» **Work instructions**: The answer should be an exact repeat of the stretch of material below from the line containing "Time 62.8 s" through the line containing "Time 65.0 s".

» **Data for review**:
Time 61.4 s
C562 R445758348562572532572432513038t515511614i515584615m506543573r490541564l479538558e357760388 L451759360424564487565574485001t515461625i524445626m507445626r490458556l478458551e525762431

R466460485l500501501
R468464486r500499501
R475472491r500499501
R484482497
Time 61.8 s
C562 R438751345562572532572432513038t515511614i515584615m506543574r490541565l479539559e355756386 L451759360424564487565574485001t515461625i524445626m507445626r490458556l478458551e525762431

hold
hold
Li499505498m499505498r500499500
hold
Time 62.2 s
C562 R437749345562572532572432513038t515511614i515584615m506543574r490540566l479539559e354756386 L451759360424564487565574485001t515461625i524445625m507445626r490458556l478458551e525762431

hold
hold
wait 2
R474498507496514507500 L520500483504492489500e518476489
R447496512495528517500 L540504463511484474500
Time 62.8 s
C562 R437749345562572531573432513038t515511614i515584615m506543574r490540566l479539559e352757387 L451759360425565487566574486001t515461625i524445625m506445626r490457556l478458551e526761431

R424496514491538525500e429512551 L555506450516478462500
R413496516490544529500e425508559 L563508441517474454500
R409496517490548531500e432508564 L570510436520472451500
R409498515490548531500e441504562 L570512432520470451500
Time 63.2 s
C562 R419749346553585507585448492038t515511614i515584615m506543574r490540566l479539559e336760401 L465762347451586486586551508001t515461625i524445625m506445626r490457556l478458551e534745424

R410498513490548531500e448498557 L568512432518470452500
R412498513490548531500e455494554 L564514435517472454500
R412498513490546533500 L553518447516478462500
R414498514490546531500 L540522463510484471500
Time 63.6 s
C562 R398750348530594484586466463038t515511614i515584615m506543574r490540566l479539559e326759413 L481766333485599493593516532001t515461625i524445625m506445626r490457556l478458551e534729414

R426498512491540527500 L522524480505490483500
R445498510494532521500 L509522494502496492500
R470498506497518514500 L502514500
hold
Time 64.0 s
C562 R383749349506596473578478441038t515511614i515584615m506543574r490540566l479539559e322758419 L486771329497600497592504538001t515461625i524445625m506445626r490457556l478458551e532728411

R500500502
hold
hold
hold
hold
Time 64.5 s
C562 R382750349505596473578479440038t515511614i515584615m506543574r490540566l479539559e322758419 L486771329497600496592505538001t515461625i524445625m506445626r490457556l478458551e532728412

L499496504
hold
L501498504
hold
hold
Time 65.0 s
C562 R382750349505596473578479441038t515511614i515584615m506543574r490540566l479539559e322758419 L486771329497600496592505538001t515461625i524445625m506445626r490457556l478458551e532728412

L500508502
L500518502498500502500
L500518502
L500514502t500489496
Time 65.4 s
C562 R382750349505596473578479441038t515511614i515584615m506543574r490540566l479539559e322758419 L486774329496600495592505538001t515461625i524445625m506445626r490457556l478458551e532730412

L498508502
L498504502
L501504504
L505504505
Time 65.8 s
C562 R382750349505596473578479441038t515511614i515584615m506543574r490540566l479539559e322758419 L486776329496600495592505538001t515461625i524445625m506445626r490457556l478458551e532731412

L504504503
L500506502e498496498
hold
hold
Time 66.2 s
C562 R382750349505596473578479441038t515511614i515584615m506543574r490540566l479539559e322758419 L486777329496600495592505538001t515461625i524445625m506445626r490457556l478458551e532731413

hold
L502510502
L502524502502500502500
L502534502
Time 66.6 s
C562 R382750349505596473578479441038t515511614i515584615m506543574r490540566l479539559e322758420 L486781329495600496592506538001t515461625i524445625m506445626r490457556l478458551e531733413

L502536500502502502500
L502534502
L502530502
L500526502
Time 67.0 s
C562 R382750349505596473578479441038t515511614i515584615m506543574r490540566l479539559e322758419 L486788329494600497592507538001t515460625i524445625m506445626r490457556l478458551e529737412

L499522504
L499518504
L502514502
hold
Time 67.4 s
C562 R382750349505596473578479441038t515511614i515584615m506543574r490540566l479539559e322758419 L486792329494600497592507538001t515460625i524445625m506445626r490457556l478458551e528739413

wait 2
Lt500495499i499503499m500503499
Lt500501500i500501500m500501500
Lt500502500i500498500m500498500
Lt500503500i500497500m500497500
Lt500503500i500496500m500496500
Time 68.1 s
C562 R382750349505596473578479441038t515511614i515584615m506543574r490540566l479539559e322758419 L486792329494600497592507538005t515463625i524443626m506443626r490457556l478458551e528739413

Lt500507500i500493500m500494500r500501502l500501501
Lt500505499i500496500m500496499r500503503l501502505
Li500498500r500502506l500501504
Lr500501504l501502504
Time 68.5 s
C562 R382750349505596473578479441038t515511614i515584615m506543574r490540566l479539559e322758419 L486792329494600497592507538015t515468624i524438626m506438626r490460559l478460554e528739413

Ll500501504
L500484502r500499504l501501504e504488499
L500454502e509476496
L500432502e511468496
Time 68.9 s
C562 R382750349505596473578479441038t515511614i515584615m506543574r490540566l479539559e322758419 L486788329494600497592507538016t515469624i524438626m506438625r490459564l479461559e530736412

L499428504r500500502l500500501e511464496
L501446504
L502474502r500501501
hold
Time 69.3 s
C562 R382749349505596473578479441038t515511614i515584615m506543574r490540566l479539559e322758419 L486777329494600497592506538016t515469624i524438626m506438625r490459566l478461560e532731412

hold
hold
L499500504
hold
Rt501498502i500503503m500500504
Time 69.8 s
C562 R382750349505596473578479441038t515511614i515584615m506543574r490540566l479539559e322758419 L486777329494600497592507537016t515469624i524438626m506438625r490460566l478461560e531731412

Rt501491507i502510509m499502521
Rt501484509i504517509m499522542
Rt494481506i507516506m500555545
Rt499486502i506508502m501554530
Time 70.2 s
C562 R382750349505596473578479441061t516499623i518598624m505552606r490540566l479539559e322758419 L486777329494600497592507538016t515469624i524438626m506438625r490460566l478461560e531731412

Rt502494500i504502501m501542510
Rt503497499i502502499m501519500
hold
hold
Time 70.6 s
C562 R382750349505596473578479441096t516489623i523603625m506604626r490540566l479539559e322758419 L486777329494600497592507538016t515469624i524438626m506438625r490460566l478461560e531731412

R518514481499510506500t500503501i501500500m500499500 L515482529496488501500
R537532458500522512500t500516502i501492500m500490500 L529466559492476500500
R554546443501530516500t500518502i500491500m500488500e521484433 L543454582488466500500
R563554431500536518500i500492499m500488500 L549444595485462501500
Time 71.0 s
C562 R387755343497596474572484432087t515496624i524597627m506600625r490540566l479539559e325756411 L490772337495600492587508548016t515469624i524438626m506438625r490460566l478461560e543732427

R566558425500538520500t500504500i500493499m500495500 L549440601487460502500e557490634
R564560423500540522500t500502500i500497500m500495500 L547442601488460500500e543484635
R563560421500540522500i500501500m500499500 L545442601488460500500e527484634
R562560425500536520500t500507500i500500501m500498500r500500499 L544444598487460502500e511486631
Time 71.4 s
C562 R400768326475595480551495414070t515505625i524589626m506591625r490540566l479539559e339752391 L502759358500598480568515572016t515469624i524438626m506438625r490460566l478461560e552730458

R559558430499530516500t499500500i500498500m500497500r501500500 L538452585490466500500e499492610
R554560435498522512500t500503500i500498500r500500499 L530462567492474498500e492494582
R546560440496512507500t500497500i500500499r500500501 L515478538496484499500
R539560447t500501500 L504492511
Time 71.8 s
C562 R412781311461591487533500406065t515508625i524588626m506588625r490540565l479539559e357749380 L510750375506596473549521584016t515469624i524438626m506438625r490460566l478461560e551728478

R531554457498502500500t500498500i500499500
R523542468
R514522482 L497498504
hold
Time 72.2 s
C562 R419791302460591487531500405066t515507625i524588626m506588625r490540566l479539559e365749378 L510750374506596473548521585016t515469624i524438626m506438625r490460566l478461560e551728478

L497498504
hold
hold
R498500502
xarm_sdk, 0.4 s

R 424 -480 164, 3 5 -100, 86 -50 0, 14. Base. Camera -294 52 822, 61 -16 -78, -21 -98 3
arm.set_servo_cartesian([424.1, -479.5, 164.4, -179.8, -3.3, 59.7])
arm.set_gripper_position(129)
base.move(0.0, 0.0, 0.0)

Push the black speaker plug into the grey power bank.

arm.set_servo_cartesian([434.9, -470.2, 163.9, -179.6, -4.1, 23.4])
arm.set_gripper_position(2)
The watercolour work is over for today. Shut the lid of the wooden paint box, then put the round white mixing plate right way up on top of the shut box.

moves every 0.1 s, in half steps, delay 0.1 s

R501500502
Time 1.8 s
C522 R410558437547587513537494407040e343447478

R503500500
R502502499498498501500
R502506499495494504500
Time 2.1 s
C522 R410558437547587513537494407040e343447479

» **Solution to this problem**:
Time 62.8 s
C562 R437749345562572531573432513038t515511614i515584615m506543574r490540566l479539559e352757387 L451759360425565487566574486001t515461625i524445625m506445626r490457556l478458551e526761431

R424496514491538525500e429512551 L555506450516478462500
R413496516490544529500e425508559 L563508441517474454500
R409496517490548531500e432508564 L570510436520472451500
R409498515490548531500e441504562 L570512432520470451500
Time 63.2 s
C562 R419749346553585507585448492038t515511614i515584615m506543574r490540566l479539559e336760401 L465762347451586486586551508001t515461625i524445625m506445626r490457556l478458551e534745424

R410498513490548531500e448498557 L568512432518470452500
R412498513490548531500e455494554 L564514435517472454500
R412498513490546533500 L553518447516478462500
R414498514490546531500 L540522463510484471500
Time 63.6 s
C562 R398750348530594484586466463038t515511614i515584615m506543574r490540566l479539559e326759413 L481766333485599493593516532001t515461625i524445625m506445626r490457556l478458551e534729414

R426498512491540527500 L522524480505490483500
R445498510494532521500 L509522494502496492500
R470498506497518514500 L502514500
hold
Time 64.0 s
C562 R383749349506596473578478441038t515511614i515584615m506543574r490540566l479539559e322758419 L486771329497600497592504538001t515461625i524445625m506445626r490457556l478458551e532728411

R500500502
hold
hold
hold
hold
Time 64.5 s
C562 R382750349505596473578479440038t515511614i515584615m506543574r490540566l479539559e322758419 L486771329497600496592505538001t515461625i524445625m506445626r490457556l478458551e532728412

L499496504
hold
L501498504
hold
hold
Time 65.0 s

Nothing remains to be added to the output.